Sriracha hot sauce hasn’t been available in the US for two years because the peppers it is made from in Northern Mexico aren’t resilient enough to the constantly changing climate. That is a concrete example shared at the Climate Risk & Sustainable Finance Summit of what businesses might be sustainable – and what models might not be – in the future.

The ESG, sustainable, green agenda is “plagued by ambiguity”, said one of the panellists. That needs to change if a more socially aware, less environmentally damaging way to do business is truly to take hold.

Nature risk, in terms of palm oil usage causing deforestation and the elimination of species, is another emerging and poorly standardised risk that FIs will increasingly have to grapple with. However, data availability is an issue here.

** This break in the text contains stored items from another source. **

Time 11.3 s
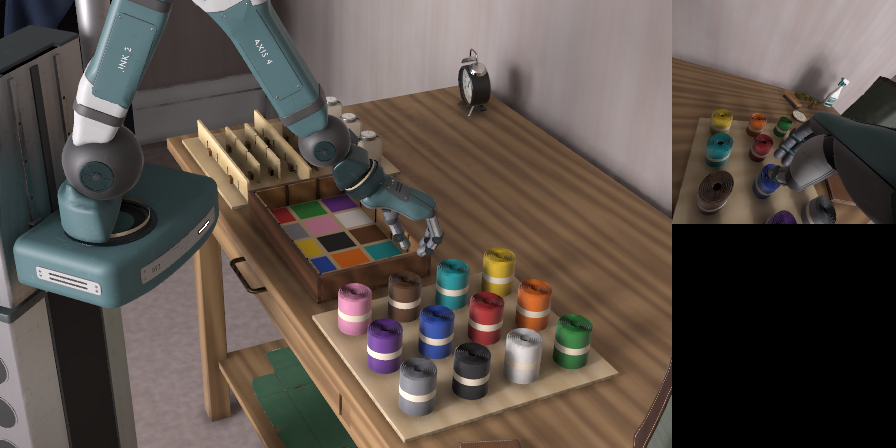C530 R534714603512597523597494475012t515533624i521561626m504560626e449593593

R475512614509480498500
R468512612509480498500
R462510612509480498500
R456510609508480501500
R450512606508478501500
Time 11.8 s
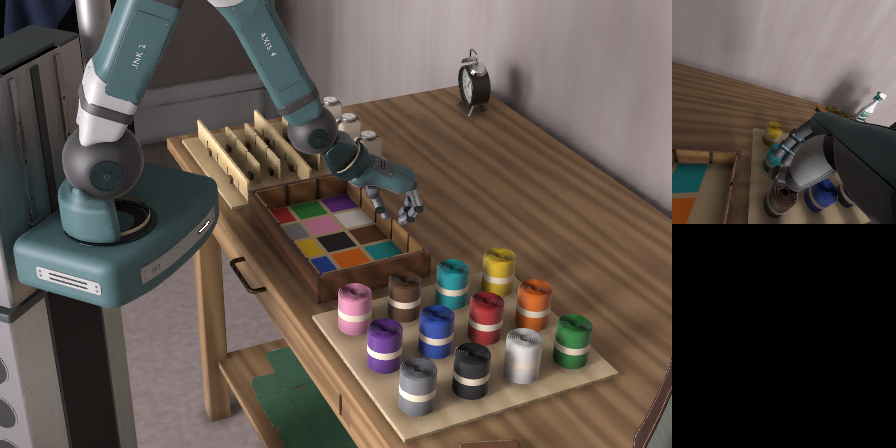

How do you provide sustainable finance when you don’t have the data? Well, the onus falls on banks to do their own work, while they wait for regulators, governments and others to catch up. “For example,” said a panellist, “we do have climate risk data and we can make assumptions about nature risks from that.”

In the end, a standardised global approach would be more efficient, transparent and beneficial than FIs all doing their own thing individually or regionally, as tends to be the case at the moment.

A standardised global approach would also prevent greenwashing initiatives that are marketing-led and without substance from proliferating. This type of alleged ‘green’ initiative is a reputational risk, especially if an FI incorrectly OK’d a transaction without fully realising its adverse ESG impacts. Consumers might then boycott the bank. They might even be sued later on down the line.

Best to get rid of the greenwashing now and get real about what is meant by sustainable investments, projects and metrics. Defining them strictly and clearly will lead to better outcomes.